My practical experience with DRAM designs has been that bit errors are more
likely due to noise/design issues than radiation induced single event
upsets. Back in the 80's I worked on a Multibus system where we used to get
double bit errors in 11/8 ecc several times a week.  Everyone just said
"well, that's why we have ECC" until I did some quick statistics on what the
ratio between single bit (corrected but counted) and double bit errors
should have been. Such high rates defied belief, and it turned out to be a
bus drive problem.

 that definition
> pretty much excludes traditional supercomputing, and certainly all
> physics-based simulations.  searching/optimization stuff might work well
> in that mode, though rechecking only catches false positives, doesn't
> recover from false negatives.  I suspect that doing ECC is cheaper than
> messing around with this kind of uncertainty, even for these specialized

There are a number of algorithms which have inherent self checking built in.
In the accounting business, this is why there's double entry, and/or
checksums.

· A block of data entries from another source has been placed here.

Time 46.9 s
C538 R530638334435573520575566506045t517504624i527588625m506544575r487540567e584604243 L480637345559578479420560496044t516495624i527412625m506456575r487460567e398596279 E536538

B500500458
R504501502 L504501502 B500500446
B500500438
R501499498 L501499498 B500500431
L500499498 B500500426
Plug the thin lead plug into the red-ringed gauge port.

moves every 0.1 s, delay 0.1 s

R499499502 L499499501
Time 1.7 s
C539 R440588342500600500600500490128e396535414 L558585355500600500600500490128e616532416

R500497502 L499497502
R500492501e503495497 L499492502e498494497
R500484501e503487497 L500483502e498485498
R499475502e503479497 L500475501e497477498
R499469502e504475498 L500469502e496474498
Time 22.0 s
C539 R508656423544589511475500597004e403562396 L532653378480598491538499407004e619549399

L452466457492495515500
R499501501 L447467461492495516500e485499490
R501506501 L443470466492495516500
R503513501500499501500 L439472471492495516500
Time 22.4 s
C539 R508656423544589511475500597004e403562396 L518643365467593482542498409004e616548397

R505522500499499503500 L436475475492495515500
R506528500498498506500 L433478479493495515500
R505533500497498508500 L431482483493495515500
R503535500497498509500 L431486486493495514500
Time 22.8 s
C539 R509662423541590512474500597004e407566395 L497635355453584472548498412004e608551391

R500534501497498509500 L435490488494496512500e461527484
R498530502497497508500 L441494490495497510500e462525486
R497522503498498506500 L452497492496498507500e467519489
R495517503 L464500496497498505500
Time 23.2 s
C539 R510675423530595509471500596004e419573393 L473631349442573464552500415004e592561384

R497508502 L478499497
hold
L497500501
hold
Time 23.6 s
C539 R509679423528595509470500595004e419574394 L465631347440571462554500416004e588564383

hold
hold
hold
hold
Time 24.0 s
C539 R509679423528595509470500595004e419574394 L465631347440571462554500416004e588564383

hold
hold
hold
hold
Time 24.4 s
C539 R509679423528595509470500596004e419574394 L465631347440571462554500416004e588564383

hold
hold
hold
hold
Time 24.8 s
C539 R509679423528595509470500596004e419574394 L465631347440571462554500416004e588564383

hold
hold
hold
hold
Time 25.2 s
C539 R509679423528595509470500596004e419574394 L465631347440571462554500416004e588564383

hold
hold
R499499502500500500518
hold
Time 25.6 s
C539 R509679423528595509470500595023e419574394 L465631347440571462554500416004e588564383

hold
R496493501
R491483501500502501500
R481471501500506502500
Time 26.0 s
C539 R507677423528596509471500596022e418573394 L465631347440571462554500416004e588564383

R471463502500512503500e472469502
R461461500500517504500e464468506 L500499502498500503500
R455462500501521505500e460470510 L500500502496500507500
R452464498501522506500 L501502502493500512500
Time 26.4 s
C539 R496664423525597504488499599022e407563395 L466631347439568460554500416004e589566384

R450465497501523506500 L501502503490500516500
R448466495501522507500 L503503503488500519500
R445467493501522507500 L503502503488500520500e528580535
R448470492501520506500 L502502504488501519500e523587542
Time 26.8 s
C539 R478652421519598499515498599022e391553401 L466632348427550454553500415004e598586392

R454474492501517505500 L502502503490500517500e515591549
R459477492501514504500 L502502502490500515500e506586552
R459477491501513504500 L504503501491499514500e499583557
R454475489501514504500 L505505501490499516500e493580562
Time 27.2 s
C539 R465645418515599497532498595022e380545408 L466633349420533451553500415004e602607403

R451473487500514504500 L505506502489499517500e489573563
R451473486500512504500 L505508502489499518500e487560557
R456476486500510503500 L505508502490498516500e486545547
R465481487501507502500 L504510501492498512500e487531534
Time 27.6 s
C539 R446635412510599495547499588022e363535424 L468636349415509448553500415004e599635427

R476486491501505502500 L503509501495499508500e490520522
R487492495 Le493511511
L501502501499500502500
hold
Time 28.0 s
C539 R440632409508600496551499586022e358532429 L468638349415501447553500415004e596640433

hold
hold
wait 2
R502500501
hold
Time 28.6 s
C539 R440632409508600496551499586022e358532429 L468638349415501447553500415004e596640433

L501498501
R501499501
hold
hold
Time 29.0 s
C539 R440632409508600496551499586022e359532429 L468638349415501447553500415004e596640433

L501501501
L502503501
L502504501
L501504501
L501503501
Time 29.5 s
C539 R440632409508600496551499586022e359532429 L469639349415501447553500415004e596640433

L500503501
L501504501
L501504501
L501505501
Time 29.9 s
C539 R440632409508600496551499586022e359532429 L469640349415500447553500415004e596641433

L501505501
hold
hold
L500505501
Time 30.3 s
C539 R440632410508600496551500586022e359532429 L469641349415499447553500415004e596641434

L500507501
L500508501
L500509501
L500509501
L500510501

In the signal processing world, there are checks you can do on
things like FFTs, where total power in should equal total power out.

> if you have 32 low-overhead nodes containing 20K-hour power supplies,
> need to think about doing a replacement per month.
> if you have a 1M-hour disk in each of 1100 nodes, you shouldn't be shocked
> to get a couple failures a week.

Shades of replacing tubes in Eniac or the Q-7A

MIL-HDBK-217A is the "bible" on these sorts of computations.